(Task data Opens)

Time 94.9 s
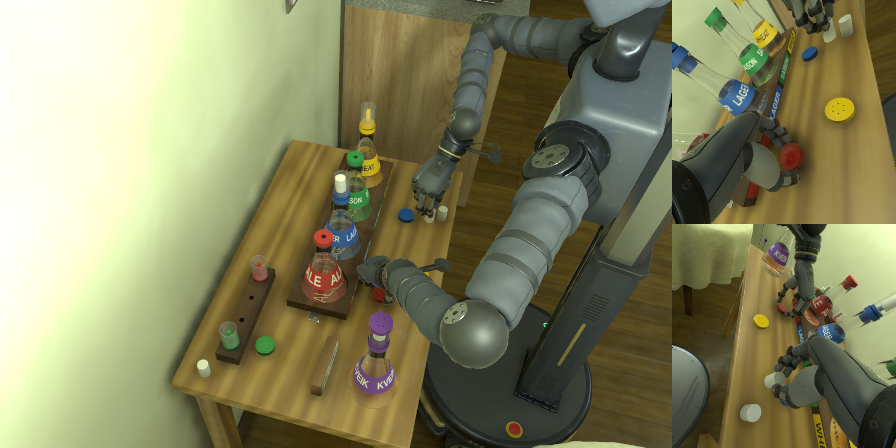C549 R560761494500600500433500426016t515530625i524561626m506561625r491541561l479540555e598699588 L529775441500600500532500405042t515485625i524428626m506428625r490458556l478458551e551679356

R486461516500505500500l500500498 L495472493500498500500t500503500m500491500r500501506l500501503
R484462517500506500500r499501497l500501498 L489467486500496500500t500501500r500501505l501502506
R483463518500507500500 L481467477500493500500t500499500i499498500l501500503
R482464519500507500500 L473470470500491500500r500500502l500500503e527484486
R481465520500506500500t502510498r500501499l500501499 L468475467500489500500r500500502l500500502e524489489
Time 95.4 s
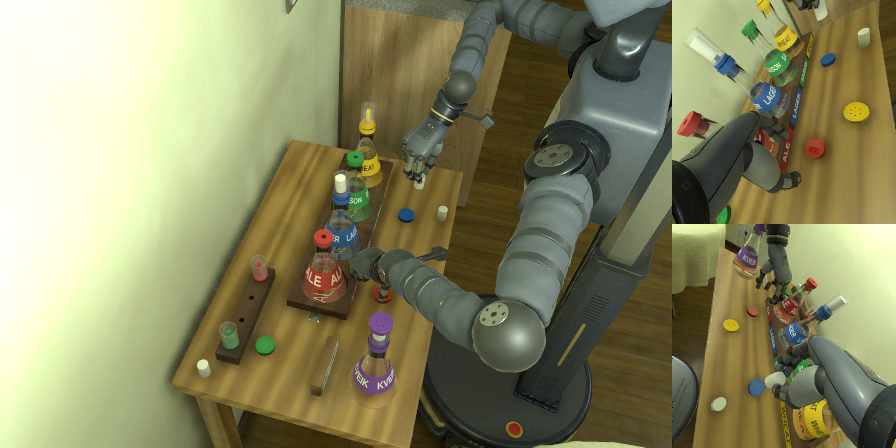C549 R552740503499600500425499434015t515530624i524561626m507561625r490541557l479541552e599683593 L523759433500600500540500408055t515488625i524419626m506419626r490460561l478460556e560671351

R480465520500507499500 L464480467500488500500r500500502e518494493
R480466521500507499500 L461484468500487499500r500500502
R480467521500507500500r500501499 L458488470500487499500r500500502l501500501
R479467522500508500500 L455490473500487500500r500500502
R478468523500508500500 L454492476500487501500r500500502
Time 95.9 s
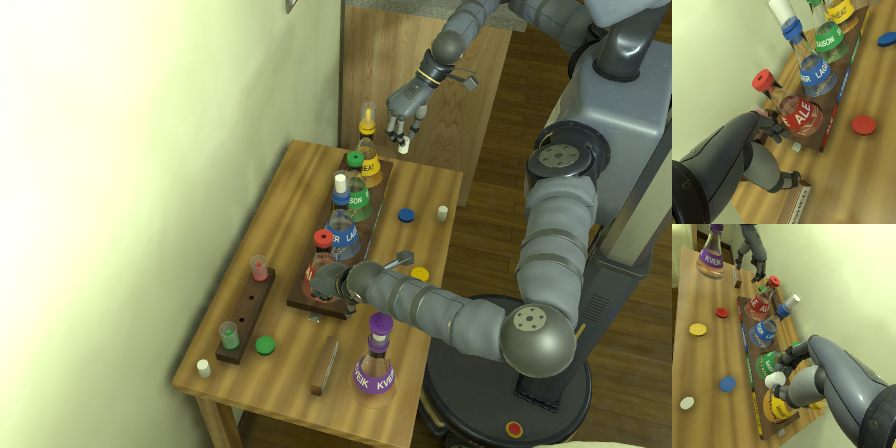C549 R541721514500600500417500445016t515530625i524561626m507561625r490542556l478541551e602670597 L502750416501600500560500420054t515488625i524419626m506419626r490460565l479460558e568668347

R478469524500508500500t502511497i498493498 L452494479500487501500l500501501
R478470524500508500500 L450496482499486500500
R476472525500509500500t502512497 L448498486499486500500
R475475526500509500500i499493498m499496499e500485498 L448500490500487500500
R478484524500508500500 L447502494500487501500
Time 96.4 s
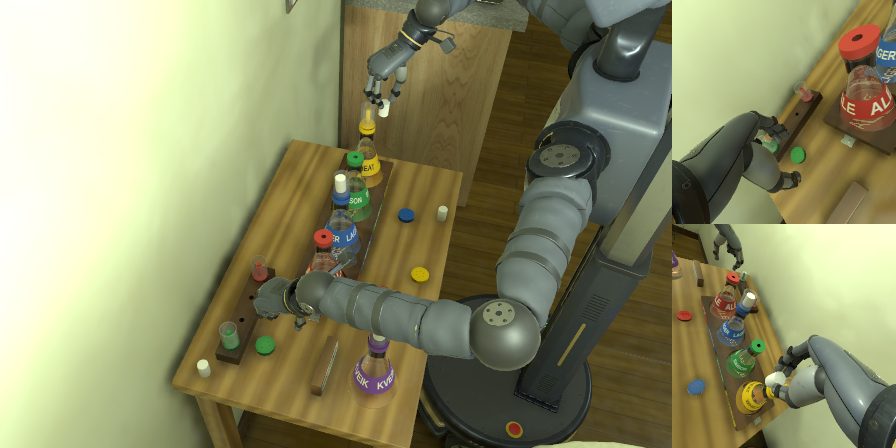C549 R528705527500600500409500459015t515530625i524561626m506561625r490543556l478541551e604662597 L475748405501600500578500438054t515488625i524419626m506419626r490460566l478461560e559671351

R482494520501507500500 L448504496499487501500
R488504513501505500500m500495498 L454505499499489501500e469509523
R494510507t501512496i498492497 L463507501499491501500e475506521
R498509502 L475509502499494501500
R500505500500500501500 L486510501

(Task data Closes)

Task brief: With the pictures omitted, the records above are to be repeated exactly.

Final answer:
Time 94.9 s
C549 R560761494500600500433500426016t515530625i524561626m506561625r491541561l479540555e598699588 L529775441500600500532500405042t515485625i524428626m506428625r490458556l478458551e551679356

R486461516500505500500l500500498 L495472493500498500500t500503500m500491500r500501506l500501503
R484462517500506500500r499501497l500501498 L489467486500496500500t500501500r500501505l501502506
R483463518500507500500 L481467477500493500500t500499500i499498500l501500503
R482464519500507500500 L473470470500491500500r500500502l500500503e527484486
R481465520500506500500t502510498r500501499l500501499 L468475467500489500500r500500502l500500502e524489489
Time 95.4 s
C549 R552740503499600500425499434015t515530624i524561626m507561625r490541557l479541552e599683593 L523759433500600500540500408055t515488625i524419626m506419626r490460561l478460556e560671351

R480465520500507499500 L464480467500488500500r500500502e518494493
R480466521500507499500 L461484468500487499500r500500502
R480467521500507500500r500501499 L458488470500487499500r500500502l501500501
R479467522500508500500 L455490473500487500500r500500502
R478468523500508500500 L454492476500487501500r500500502
Time 95.9 s
C549 R541721514500600500417500445016t515530625i524561626m507561625r490542556l478541551e602670597 L502750416501600500560500420054t515488625i524419626m506419626r490460565l479460558e568668347

R478469524500508500500t502511497i498493498 L452494479500487501500l500501501
R478470524500508500500 L450496482499486500500
R476472525500509500500t502512497 L448498486499486500500
R475475526500509500500i499493498m499496499e500485498 L448500490500487500500
R478484524500508500500 L447502494500487501500
Time 96.4 s
C549 R528705527500600500409500459015t515530625i524561626m506561625r490543556l478541551e604662597 L475748405501600500578500438054t515488625i524419626m506419626r490460566l478461560e559671351

R482494520501507500500 L448504496499487501500
R488504513501505500500m500495498 L454505499499489501500e469509523
R494510507t501512496i498492497 L463507501499491501500e475506521
R498509502 L475509502499494501500
R500505500500500501500 L486510501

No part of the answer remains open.